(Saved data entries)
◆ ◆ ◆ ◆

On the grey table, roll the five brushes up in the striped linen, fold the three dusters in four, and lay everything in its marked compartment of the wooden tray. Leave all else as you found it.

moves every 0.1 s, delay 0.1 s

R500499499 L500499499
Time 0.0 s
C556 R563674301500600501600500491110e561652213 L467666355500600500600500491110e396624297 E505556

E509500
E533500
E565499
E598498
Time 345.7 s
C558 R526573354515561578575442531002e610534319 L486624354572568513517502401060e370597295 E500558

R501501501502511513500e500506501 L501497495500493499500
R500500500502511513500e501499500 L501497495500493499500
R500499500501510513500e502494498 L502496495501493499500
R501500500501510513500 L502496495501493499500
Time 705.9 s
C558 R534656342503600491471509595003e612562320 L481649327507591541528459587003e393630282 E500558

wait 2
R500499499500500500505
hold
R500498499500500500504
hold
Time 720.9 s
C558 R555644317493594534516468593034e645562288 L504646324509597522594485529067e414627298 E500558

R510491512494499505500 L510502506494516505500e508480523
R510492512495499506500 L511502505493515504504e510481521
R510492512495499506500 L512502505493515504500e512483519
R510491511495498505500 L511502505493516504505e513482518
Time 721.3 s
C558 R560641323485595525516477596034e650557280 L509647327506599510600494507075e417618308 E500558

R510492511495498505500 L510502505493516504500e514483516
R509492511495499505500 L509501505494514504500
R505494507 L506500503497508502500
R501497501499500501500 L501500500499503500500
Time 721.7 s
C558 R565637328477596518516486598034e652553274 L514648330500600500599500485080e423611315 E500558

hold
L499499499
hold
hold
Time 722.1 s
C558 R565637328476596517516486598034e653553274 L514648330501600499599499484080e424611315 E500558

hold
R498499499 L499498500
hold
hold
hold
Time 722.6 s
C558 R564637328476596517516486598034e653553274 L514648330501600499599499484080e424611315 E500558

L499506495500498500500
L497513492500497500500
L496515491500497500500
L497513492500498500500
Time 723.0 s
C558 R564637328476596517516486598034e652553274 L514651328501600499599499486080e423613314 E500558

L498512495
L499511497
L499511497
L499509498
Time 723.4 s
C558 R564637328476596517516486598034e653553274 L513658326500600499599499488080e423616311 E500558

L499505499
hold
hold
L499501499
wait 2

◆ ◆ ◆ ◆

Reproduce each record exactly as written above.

On the grey table, roll the five brushes up in the striped linen, fold the three dusters in four, and lay everything in its marked compartment of the wooden tray. Leave all else as you found it.

moves every 0.1 s, delay 0.1 s

R500499499 L500499499
Time 0.0 s
C556 R563674301500600501600500491110e561652213 L467666355500600500600500491110e396624297 E505556

E509500
E533500
E565499
E598498
Time 345.7 s
C558 R526573354515561578575442531002e610534319 L486624354572568513517502401060e370597295 E500558

R501501501502511513500e500506501 L501497495500493499500
R500500500502511513500e501499500 L501497495500493499500
R500499500501510513500e502494498 L502496495501493499500
R501500500501510513500 L502496495501493499500
Time 705.9 s
C558 R534656342503600491471509595003e612562320 L481649327507591541528459587003e393630282 E500558

wait 2
R500499499500500500505
hold
R500498499500500500504
hold
Time 720.9 s
C558 R555644317493594534516468593034e645562288 L504646324509597522594485529067e414627298 E500558

R510491512494499505500 L510502506494516505500e508480523
R510492512495499506500 L511502505493515504504e510481521
R510492512495499506500 L512502505493515504500e512483519
R510491511495498505500 L511502505493516504505e513482518
Time 721.3 s
C558 R560641323485595525516477596034e650557280 L509647327506599510600494507075e417618308 E500558

R510492511495498505500 L510502505493516504500e514483516
R509492511495499505500 L509501505494514504500
R505494507 L506500503497508502500
R501497501499500501500 L501500500499503500500
Time 721.7 s
C558 R565637328477596518516486598034e652553274 L514648330500600500599500485080e423611315 E500558

hold
L499499499
hold
hold
Time 722.1 s
C558 R565637328476596517516486598034e653553274 L514648330501600499599499484080e424611315 E500558

hold
R498499499 L499498500
hold
hold
hold
Time 722.6 s
C558 R564637328476596517516486598034e653553274 L514648330501600499599499484080e424611315 E500558

L499506495500498500500
L497513492500497500500
L496515491500497500500
L497513492500498500500
Time 723.0 s
C558 R564637328476596517516486598034e652553274 L514651328501600499599499486080e423613314 E500558

L498512495
L499511497
L499511497
L499509498
Time 723.4 s
C558 R564637328476596517516486598034e653553274 L513658326500600499599499488080e423616311 E500558

L499505499
hold
hold
L499501499
wait 2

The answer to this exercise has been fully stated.